John L. Wallace of Antibe Therapeutics highlights how Canadian innovation stands to put the country at the forefront of the next wave of global biopharmaceutical R&D.

BlueRock Therapeutics, a promising North American start-up with a new Parkinson’s disease drug, was recently sold to Germany’s Bayer at a $1 billion valuation. Bayer also acquired BlueRock’s innovative approach to drug discovery. The latter is a move with industry-wide implications.

To critics in Canada, where BlueRock has a major research arm, it provided further evidence that local ventures are too quick to sell innovations. On the contrary, I believe this sale shows how savvy Canadian entrepreneurs profit from the current pharmaceutical landscape. Our researchers are embracing “Discovery 3.0.”

Meanwhile, Big Pharma is doing less in-house drug R&D. Industry players are looking beyond their campuses to partner with start-ups and gain access to new research. That’s good for Canada, which has always had expertise, but little access to capital necessary to triumph in the pharmaceutical industry.

Now, companies with significant Canadian ventures, like BlueRock, are looking at billion-dollar payouts. Bigger checks mean bigger bets for life-science start-ups. So they’re doing better science faster, and less expensively, with the help of data, software and lean development. Start-up labs are more focused and even virtual, leaning on specialists from around the globe.

With all this diversification, R&D is delivering better ideas and better efficiency. Large pharmaceutical companies spend more reliably and focus on their strengths: clinical trials, distribution and sales. The earliest research now gravitates toward professional risk-takers: entrepreneurs and their backers.

Before, Big Pharma owned every aspect when they developed drug platforms from scratch. They made enormous, risky investments in hope of recouping them on perhaps a single viable drug – but the high failure rate meant that drug’s cost effectively ranged from several hundred million to billions of dollars.

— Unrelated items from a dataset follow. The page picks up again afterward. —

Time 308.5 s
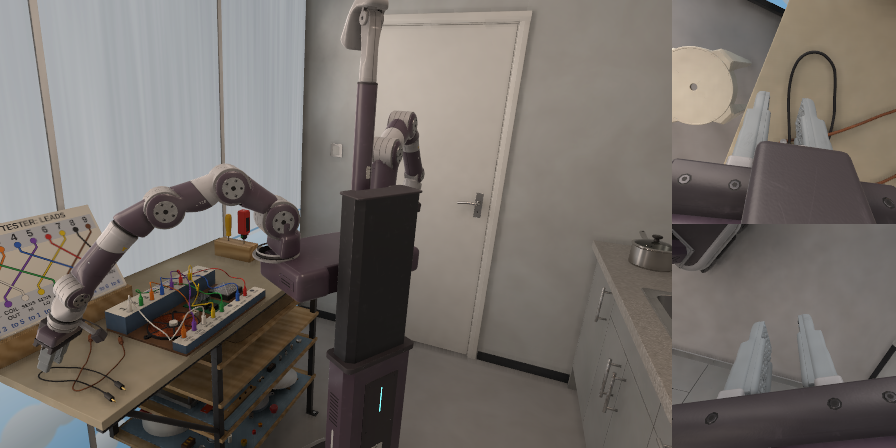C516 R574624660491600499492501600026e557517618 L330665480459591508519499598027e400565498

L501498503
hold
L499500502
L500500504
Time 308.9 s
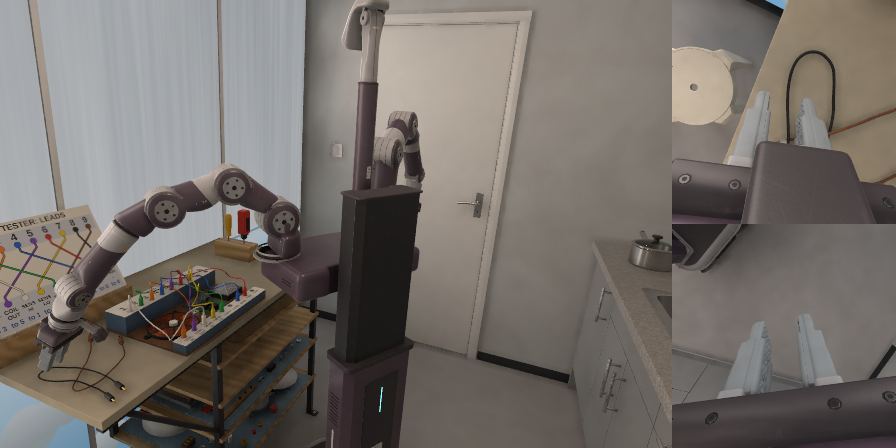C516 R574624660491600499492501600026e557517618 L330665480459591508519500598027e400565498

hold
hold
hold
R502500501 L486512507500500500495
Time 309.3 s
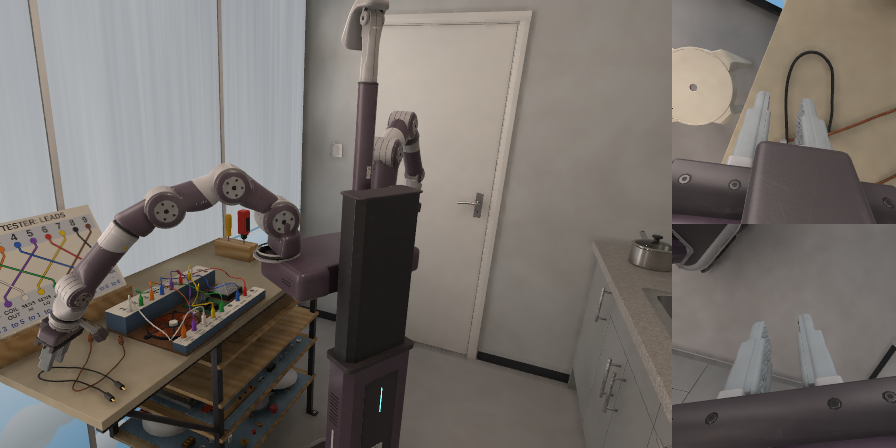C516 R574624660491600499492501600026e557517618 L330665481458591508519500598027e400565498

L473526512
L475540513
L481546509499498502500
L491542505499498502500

Today, research begins with start-ups and publicly-funded researchers who pursue big ideas more efficiently than big labs ever could. They don’t approach discovery with one large pharmaceutical’s company’s interests in mind; they’re trying to solve real-world problems with cutting-edge software, artificial intelligence, data and biologics. Many new treatments and models are being developed and nurtured at incubators like Montreal’s NeoMed Institute and Toronto’s JLABS.

By the time an established pharmaceutical company gets involved, the work may be far enough along to show proof of concept – worthy of the kind of investment that leads to commercialization.

Take Highland Therapeutics, a Toronto start-up that developed a delayed-release ADHD drug taken in the evening instead of morning. The technology was developed with University of Texas researchers and an unusual patchwork of private funding. Highland then raised $200 million in a private offering for commercialization to deliver its treatment, Jornay PM, to market this summer.

Then there’s Triphase Accelerator, founded by the Ontario Institute for Cancer Research and MaRS Discovery District, which recently optioned its pre-clinical treatment for leukemia and lymphoma, TRPH-395, to U.S.-based Celgene Corp. Celgene’s initial $40 million investment will help bring TRPH-395 through clinical proof of concept, but the deal could yield nearly $1 billion in full commercialization.

Canadian companies aren’t just selling pharmaceuticals, they’re selling ideas. It’s an approach that works particularly well in a city full of start-ups, talent and public research institutions like Toronto. The new R&D model creates value by marrying Big Pharma’s capital and distribution capability with entrepreneurial energy and efficiency – and Canada is leading the way.